It all started on a lazy Sunday afternoon back in December. The new issue of Business Week had just arrived and it had an interesting-looking cover about a new technology called "cloud computing". The long-haired guy on the cover looked somewhat out of place for the usual BW fair, but I had never heard about the technology and so it piqued my interest. Reading through the article, it turned out to be about massively parallel computing platforms and their emerging impact on the business world of web-scale information processing. The guy on the cover, Christophe Bisciglia, was a young engineer at Google who had become their cloud computing guru and was working with some universities to establish curricula for teaching students about this new technology.
As a necessary ingredient of their web search business, Google had developed a way to use massive arrays of general purpose computers as a single computational platform. They had racks and racks full of off-the-shelf PCs, each with its own memory and disk drive. Using proprietary technology based upon an old functional programming technique called Map/Reduce they are able to store massive amounts of web search data redundantly on these computer arrays and run jobs over a database consisting of the entire world wide web. I'd always wondered how they did it.
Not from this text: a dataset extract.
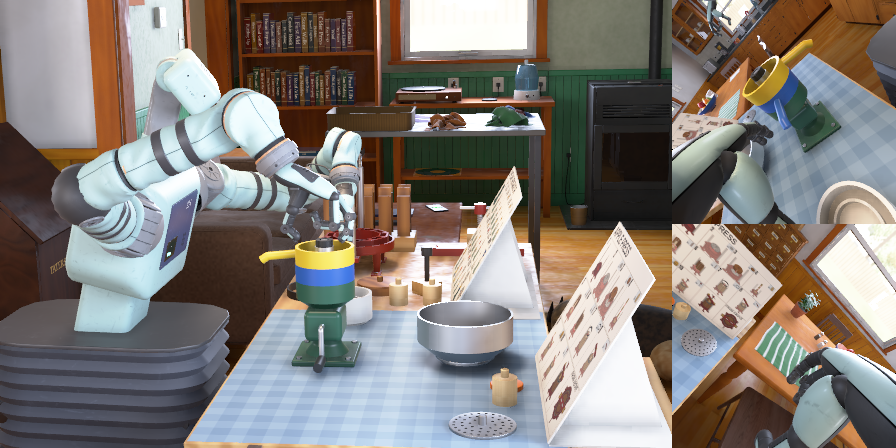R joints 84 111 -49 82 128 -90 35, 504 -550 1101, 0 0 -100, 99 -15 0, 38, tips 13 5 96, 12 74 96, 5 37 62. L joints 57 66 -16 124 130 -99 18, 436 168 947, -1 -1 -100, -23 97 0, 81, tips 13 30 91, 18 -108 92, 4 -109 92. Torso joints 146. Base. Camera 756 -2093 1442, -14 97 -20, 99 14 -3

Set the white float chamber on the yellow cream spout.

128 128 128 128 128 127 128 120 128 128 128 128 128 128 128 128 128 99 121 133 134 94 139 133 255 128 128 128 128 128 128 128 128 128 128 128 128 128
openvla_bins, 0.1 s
The article went on to mention Hadoop, an open source version of this technology that was being developed by Yahoo!, IBM, Amazon and other companies to make this technology available under the Apache Software Foundation's flexible licensing terms. Though this was a competitive effort to the Google work, it was behind them on the learning curve and it provided an open platform to train young engineers to think in terms of these massively parallel computations.
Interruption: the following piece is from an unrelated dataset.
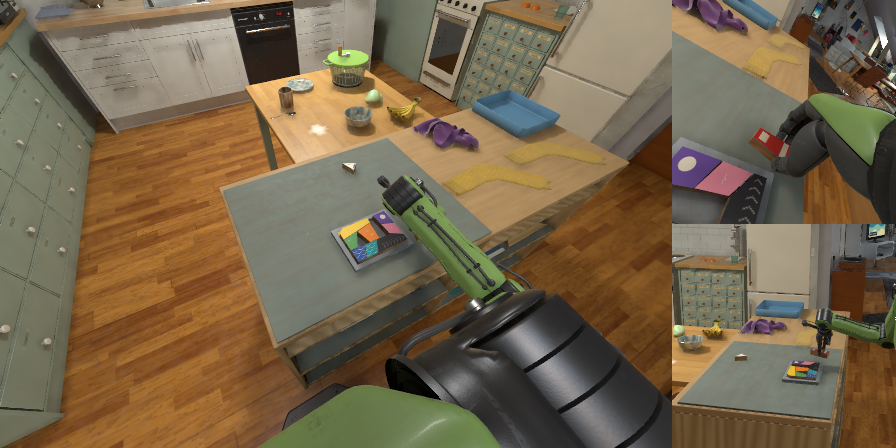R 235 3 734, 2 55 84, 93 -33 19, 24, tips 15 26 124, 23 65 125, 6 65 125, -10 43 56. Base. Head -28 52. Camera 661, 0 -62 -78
It also provided me with a window into this new technology. That evening, I downloaded a copy and started reading the documentation. By midnight, I had a 1-node Hadoop cloud running on my laptop and was running some of the example jobs. The next day I want into my office at CollabNet and commandeered a few of my colleague's Linux boxes to build a 12-node cloud that had over a terabyte of storage and a dozen CPUs. Then I went looking for some data to munch with it.
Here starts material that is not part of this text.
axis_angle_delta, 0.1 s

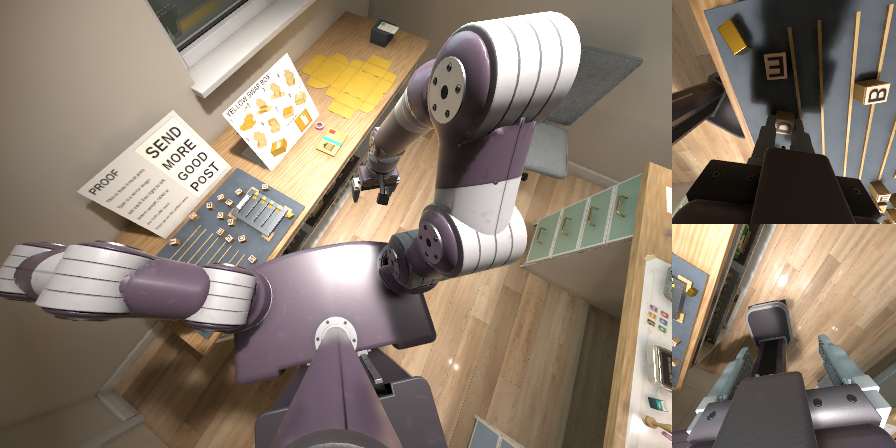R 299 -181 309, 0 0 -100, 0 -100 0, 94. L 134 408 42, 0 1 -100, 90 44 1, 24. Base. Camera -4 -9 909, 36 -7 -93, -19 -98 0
CollabNet's in the globally-distributed software development business, not the web search business and so about the only large sources of data we had were the logs from our Apache web servers. I got ops to give me about 6 gb of logs and started writing a program to extract some usage information from them. In short time, I had my first map/reduce application tested using the very fine Eclipse plugin provided by IBM. I ran it on a single-node cluster against 5 months of logs and the program took about 120 minutes to complete. Then I launched it on my 12-node cloud and it took only 12 minutes - almost linear scalability with cluster size. This really cemented my interest.
There was one aspect of CollabNet's business that, I felt, might benefit from this technology. CUBiT, a nascent product designed to manage pools of developer boxes, allows engineers to check a machine out from a pool, install a particular operating system profile on it, check out a particular version of our software, build it and use it for testing. Using the CUBiT user interface, I was able to see that we had literally hundreds of Linux boxes in use around the company. I was also able to see that most of them were only about 2-5% utilized, sitting there stirring and warming the air in their machine rooms most of the time just waiting for engineers to need them.
We were sitting on top of a massive supercomputer and did not even realize it! How many of our customers had similar environments? Our customers included major Fortune 1000 corporations. Probably ours was one of the smallest latent clouds around. What if we bundled Hadoop into CUBiT? It would be totally opportunistic as a product feature but it would enable our customers to develop and run jobs that they never even dreamed were possible, right in their own laboratories, for free. "Buy CUBiT, get a free supercomputer" became my mantra.